O paralelismo quase perfeito do ambiente político da Argentina com o que ocorre no Brasil nos traz diversos elementos importantes para a compreensão da política nacional.
Na Argentina, como aqui, as mais populares e importantes lideranças de esquerda do último período são vítimas de clara perseguição política realizada sobretudo através do Poder Judiciário.
A farsesca luta contra a corrupção busca levantar, também na Argentina, uma verdadeira guilhotina sobre a cabeça destas lideranças: a afiada opinião pública conservadora de classe média e a contínua ameaça de prisão.
Da mesma forma como ocorreu com Lula, quanto mais em alta segue a popularidade de Cristina Kirchner, que já desponta como concorrente de peso contra o golpismo imperialista do governo Macri, mais intensa fica a pressão deste mecanismo de chantagem política sobre a representante mais popular do peronismo, setor político cuja marca distintiva fundamental é justamente o nacionalismo.
Logo após as últimas pesquisas de opinião indicarem que Cristina vence Macri em um segundo turno com algo entre 5 a 9 pontos de vantagem, temos o início do julgamento de um dos processos movidos contra a peronista, divulgado com todo o alarde possível pela imprensa burguesa.
Ocorre que, por maiores que sejam os poderes de fraude e de manipulação da burguesia, com o gravíssimo processo inflacionário e recessivo em que vive a Argentina a todo vapor, não resta dúvida que os golpistas terão pela frente um imenso desafio para derrotar, nas urnas, a esquerda peronista no próximo pleito,
Ainda assim, Cristina capitulou.
Ou seja, mesmo com todo este quadro favorável à peronista, Cristina Kirchner abriu mão de encabeçar uma chapa presidencial, colando-se como vice de um desconhecido Alberto Fernandes, que, entretanto, representa uma ala do peronismo que possui estreita ligação com setores empresariais poderosos, inclusive privatistas anteriormente ligados a Menem, e até mesmo ao Clarín, o representante maior da imprensa golpista portenha.

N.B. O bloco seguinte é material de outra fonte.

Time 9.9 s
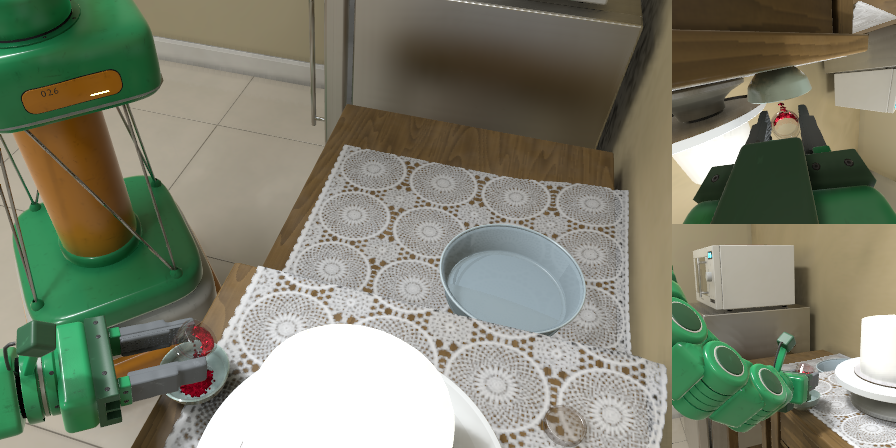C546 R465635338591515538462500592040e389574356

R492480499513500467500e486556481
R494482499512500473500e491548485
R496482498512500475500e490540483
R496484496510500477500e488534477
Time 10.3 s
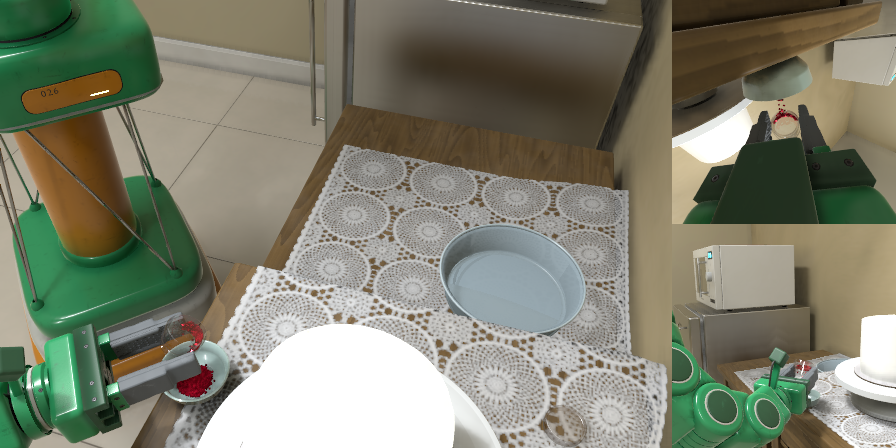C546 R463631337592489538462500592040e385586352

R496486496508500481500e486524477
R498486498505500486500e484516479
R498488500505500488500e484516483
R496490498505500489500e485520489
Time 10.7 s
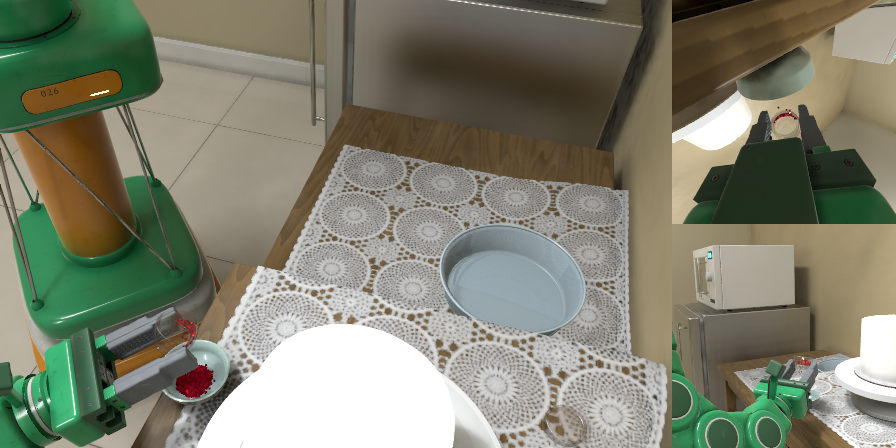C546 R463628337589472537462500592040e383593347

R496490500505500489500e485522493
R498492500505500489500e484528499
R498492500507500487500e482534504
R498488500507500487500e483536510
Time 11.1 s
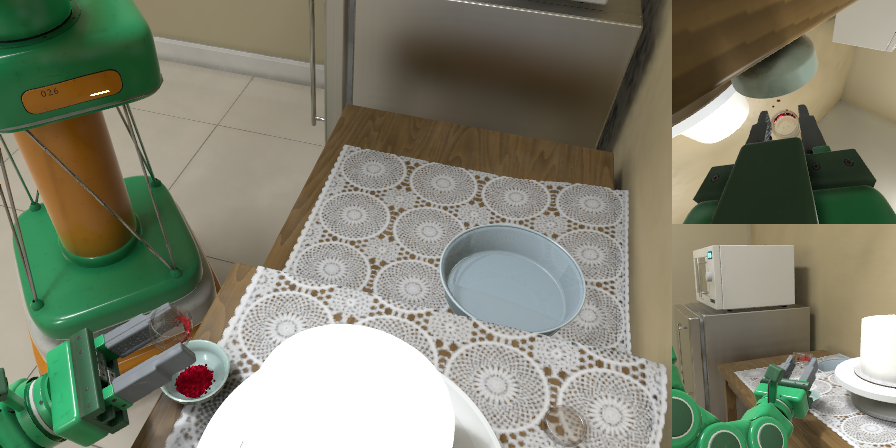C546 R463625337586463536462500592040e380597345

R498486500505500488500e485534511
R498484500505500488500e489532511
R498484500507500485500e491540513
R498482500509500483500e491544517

Fica claro que a América Latina está toda sob um regime de exceção, onde a burguesia não aceita mais sequer que os líderes da esquerda moderada e conciliadora de outrora assumam o poder.
A “jogada” de Cristina, por sua vez, demonstra que estas lideranças não estão interessadas em um embate direto com o golpismo imperialista, mas buscam ser aceitas pela burguesia, por meio de manobras cada vez mais surpreendentes.
Setores conservadores e direitistas – mesmo os disfarçados de algum verniz vermelho de esquerda – poderão dizer que este foi o pulo do gato que Lula não deu.
Mas a realidade é que este tipo de vergonhosa capitulação frente aos acontecimentos não tem outro efeito sobre as massas populares a não ser demonstrar fraqueza, indecisão e desmoralização, justo no momento em que o povo mais demanda por lideranças firmes e capazes de se colocar à altura da luta ferrenha que todos enfrentam hoje, até mesmo para sobreviver, tanto na Argentina como no Brasil.
Aqui também há todo um clima de tentar contornar o golpe sem brigar, sem mobilizar o povo, sem colocar as potentes forças populares, que se acumulam através da crescente insatisfação das massas, diretamente em rota de colisão contra os governos golpistas, não para melhorá-los ou mesmo para simplesmente impôr a eles um freio, mas sim para derrubá-los definitivamente pelas mãos do povo.
É uma tendência capituladora da esquerda latino-americana que se expressou, no Brasil, pela candidatura verde-amarela de Haddad, contrariando até mesmo a vontade de Lula, pela relutância em levantar a palavra de ordem mais popular do momento – o Fora Bolsonaro – e pela tentativa de refrear todo o ascenso popular manifestado no último dia 15, por meio da redução artificial daquelas amplas manifestações em pautas setoriais ou através do direitismo descarado da censura às bandeiras partidárias.
Resta saber se todo este jogo de cena espertinho de Cristina Kirchner vai conseguir convencer a burguesia golpista argentina e imperialista a ponto de aceitarem que um novo governo peronista assuma o poder.
Ainda que a mensagem passada por Cristina através de seu auto-imposto “plano B” já indique claramente que, se eleita, seu governo agora tenderá a ir muito mais à direita que os anteriores, levando a contraditória política de conciliação de classes ao último grau de sua resistência, salvo se a situação política na Argentina deteriore – ou evolua – a um ponto pré-revolucionário, tudo indica que a resposta da burguesia a esta manobra será nada mais nada menos que um portentoso “não” ao peronismo portenho.